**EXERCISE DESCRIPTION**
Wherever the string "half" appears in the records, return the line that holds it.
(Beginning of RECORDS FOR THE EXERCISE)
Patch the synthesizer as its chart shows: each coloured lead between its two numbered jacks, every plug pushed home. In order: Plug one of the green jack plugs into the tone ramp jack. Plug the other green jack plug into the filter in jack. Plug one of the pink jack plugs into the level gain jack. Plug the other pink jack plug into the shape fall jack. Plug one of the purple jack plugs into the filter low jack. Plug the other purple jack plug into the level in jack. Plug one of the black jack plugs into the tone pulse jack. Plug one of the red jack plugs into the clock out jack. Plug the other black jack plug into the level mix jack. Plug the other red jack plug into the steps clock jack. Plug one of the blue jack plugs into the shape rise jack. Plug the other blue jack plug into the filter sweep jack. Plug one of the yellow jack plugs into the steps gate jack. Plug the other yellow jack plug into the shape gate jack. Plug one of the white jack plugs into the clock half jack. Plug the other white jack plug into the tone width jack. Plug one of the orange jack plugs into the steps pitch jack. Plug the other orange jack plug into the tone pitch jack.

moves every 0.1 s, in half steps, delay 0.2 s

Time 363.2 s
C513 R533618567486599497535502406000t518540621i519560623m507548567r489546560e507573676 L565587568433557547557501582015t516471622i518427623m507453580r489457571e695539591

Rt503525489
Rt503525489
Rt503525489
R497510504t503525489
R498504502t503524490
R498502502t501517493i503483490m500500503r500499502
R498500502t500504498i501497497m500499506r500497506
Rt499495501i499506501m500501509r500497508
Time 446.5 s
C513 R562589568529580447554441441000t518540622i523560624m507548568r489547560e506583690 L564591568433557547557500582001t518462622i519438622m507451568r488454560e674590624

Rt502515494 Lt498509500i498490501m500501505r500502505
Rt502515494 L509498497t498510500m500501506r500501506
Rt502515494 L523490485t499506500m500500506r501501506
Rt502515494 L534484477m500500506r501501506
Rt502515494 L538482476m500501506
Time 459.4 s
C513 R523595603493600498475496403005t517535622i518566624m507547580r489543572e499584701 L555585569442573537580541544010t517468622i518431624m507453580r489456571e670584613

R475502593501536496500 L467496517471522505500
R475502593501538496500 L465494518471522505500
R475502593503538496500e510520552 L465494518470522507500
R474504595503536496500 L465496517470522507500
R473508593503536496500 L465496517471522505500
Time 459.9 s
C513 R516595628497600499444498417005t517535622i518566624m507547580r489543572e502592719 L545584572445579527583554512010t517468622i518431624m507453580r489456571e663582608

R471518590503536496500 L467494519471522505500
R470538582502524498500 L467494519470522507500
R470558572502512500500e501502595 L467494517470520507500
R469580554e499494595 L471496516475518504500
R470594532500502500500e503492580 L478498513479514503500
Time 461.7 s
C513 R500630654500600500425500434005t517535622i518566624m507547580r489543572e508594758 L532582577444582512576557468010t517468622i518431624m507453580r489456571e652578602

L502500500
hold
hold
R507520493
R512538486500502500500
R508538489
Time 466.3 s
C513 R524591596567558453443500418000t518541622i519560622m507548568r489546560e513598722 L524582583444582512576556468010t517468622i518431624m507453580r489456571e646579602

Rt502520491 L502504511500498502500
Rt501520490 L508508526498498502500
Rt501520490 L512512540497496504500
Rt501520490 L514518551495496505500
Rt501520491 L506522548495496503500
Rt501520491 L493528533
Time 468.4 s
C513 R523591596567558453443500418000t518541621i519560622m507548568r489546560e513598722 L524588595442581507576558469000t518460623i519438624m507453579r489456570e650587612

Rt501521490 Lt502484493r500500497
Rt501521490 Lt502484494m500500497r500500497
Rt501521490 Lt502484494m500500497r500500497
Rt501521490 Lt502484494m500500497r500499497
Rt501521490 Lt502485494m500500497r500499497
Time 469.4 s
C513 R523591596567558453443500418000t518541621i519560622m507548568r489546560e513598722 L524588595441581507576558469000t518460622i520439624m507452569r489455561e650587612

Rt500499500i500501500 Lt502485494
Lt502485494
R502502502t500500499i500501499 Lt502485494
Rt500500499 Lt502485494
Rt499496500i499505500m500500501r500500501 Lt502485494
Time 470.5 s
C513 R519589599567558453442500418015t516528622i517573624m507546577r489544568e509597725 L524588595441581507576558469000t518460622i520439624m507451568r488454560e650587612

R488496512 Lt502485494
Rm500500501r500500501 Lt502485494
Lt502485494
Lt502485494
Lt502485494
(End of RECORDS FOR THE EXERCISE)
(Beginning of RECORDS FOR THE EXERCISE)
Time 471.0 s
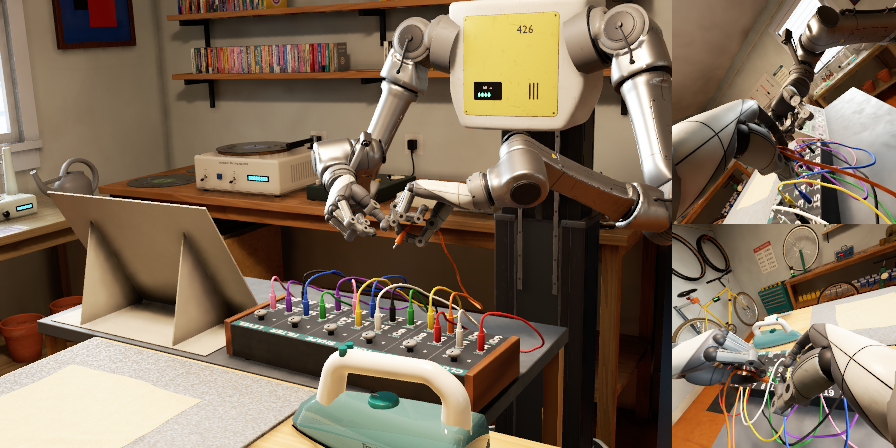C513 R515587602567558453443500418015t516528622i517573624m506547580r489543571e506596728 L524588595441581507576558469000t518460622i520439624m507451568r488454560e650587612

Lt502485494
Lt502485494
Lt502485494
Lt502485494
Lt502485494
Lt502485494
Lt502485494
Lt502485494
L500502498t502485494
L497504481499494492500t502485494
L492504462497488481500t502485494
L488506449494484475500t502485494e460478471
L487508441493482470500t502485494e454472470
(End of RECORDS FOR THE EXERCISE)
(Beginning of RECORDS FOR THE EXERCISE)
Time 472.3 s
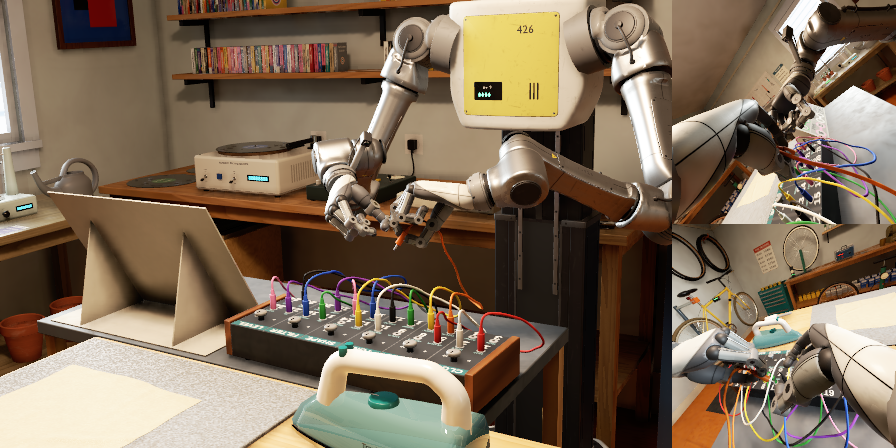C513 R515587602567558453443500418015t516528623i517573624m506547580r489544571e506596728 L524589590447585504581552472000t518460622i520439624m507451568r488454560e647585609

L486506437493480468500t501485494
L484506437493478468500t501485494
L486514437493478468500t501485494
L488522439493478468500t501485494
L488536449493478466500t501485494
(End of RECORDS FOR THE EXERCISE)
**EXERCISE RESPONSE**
Patch the synthesizer as its chart shows: each coloured lead between its two numbered jacks, every plug pushed home. In order: Plug one of the green jack plugs into the tone ramp jack. Plug the other green jack plug into the filter in jack. Plug one of the pink jack plugs into the level gain jack. Plug the other pink jack plug into the shape fall jack. Plug one of the purple jack plugs into the filter low jack. Plug the other purple jack plug into the level in jack. Plug one of the black jack plugs into the tone pulse jack. Plug one of the red jack plugs into the clock out jack. Plug the other black jack plug into the level mix jack. Plug the other red jack plug into the steps clock jack. Plug one of the blue jack plugs into the shape rise jack. Plug the other blue jack plug into the filter sweep jack. Plug one of the yellow jack plugs into the steps gate jack. Plug the other yellow jack plug into the shape gate jack. Plug one of the white jack plugs into the clock half jack. Plug the other white jack plug into the tone width jack. Plug one of the orange jack plugs into the steps pitch jack. Plug the other orange jack plug into the tone pitch jack.
moves every 0.1 s, in half steps, delay 0.2 s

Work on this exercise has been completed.